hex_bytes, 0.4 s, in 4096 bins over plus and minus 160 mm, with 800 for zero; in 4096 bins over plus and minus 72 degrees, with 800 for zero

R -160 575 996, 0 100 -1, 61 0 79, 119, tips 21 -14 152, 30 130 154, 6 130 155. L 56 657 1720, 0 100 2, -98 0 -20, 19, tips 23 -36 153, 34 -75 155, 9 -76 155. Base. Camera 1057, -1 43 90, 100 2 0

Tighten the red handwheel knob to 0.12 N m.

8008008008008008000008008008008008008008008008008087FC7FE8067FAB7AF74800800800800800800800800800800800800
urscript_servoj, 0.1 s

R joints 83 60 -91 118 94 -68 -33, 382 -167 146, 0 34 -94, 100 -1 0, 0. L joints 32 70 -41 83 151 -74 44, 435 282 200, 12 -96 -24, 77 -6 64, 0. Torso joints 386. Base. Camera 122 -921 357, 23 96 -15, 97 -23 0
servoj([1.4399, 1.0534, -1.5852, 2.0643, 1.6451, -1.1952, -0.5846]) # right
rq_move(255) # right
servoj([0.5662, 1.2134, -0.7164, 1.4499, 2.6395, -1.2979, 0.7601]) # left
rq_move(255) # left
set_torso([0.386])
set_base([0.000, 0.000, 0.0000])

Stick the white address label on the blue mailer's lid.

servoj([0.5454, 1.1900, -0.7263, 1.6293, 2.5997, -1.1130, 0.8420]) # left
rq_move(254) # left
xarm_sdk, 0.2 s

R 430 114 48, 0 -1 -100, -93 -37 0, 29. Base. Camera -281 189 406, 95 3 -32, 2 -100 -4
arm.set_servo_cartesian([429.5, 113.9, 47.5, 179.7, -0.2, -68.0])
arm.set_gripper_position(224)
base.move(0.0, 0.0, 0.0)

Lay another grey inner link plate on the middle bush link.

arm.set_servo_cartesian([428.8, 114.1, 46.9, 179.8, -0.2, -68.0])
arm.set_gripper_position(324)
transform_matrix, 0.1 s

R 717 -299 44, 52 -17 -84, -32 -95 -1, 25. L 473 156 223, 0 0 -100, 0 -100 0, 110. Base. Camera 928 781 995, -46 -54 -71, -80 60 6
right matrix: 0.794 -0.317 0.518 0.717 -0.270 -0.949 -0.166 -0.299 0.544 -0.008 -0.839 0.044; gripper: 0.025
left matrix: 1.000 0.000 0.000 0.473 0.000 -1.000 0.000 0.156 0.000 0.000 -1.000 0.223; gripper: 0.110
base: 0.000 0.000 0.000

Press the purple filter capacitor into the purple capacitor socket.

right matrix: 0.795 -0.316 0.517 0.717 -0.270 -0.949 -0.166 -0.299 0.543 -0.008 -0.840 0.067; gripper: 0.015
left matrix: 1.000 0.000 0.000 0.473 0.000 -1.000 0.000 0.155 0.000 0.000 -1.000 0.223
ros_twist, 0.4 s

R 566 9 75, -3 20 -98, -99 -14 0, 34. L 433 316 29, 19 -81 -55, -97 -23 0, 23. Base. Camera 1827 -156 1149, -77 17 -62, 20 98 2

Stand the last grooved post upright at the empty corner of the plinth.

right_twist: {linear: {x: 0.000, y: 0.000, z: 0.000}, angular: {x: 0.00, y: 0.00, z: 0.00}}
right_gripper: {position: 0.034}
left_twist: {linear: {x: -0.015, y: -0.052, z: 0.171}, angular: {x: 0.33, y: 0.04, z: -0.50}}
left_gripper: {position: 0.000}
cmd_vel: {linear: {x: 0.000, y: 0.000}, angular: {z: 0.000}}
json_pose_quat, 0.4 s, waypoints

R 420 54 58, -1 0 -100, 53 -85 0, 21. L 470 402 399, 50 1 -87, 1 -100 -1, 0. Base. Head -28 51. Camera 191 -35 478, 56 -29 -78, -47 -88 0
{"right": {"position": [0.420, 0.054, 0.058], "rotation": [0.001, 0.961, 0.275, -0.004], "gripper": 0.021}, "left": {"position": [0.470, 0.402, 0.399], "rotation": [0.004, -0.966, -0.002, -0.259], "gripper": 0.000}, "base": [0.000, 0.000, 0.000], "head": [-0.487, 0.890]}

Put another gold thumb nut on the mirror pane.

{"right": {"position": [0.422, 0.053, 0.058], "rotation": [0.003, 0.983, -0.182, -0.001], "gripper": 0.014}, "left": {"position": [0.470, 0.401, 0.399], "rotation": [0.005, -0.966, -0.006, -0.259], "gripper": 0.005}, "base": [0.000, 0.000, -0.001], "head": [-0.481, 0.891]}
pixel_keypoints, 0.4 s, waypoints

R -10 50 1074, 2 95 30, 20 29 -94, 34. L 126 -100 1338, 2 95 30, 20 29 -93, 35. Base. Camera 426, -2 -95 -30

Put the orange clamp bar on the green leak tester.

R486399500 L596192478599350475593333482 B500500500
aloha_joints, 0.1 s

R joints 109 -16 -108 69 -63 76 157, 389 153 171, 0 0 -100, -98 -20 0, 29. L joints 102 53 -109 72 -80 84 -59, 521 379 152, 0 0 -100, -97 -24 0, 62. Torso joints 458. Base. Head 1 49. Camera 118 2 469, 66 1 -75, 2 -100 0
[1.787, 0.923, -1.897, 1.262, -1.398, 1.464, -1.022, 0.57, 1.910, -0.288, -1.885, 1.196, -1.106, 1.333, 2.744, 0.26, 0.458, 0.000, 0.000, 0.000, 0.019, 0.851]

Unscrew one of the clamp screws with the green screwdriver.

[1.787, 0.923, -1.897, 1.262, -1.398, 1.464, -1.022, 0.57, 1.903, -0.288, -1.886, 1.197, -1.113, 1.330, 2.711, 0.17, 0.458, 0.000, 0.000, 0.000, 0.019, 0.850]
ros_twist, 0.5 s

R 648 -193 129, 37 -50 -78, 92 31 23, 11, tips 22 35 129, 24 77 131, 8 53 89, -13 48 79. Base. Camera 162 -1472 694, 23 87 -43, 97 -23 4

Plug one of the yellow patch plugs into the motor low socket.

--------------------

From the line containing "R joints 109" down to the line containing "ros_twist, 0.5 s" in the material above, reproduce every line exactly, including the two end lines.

R joints 109 -16 -108 69 -63 76 157, 389 153 171, 0 0 -100, -98 -20 0, 29. L joints 102 53 -109 72 -80 84 -59, 521 379 152, 0 0 -100, -97 -24 0, 62. Torso joints 458. Base. Head 1 49. Camera 118 2 469, 66 1 -75, 2 -100 0
[1.787, 0.923, -1.897, 1.262, -1.398, 1.464, -1.022, 0.57, 1.910, -0.288, -1.885, 1.196, -1.106, 1.333, 2.744, 0.26, 0.458, 0.000, 0.000, 0.000, 0.019, 0.851]

Unscrew one of the clamp screws with the green screwdriver.

[1.787, 0.923, -1.897, 1.262, -1.398, 1.464, -1.022, 0.57, 1.903, -0.288, -1.886, 1.197, -1.113, 1.330, 2.711, 0.17, 0.458, 0.000, 0.000, 0.000, 0.019, 0.850]
ros_twist, 0.5 s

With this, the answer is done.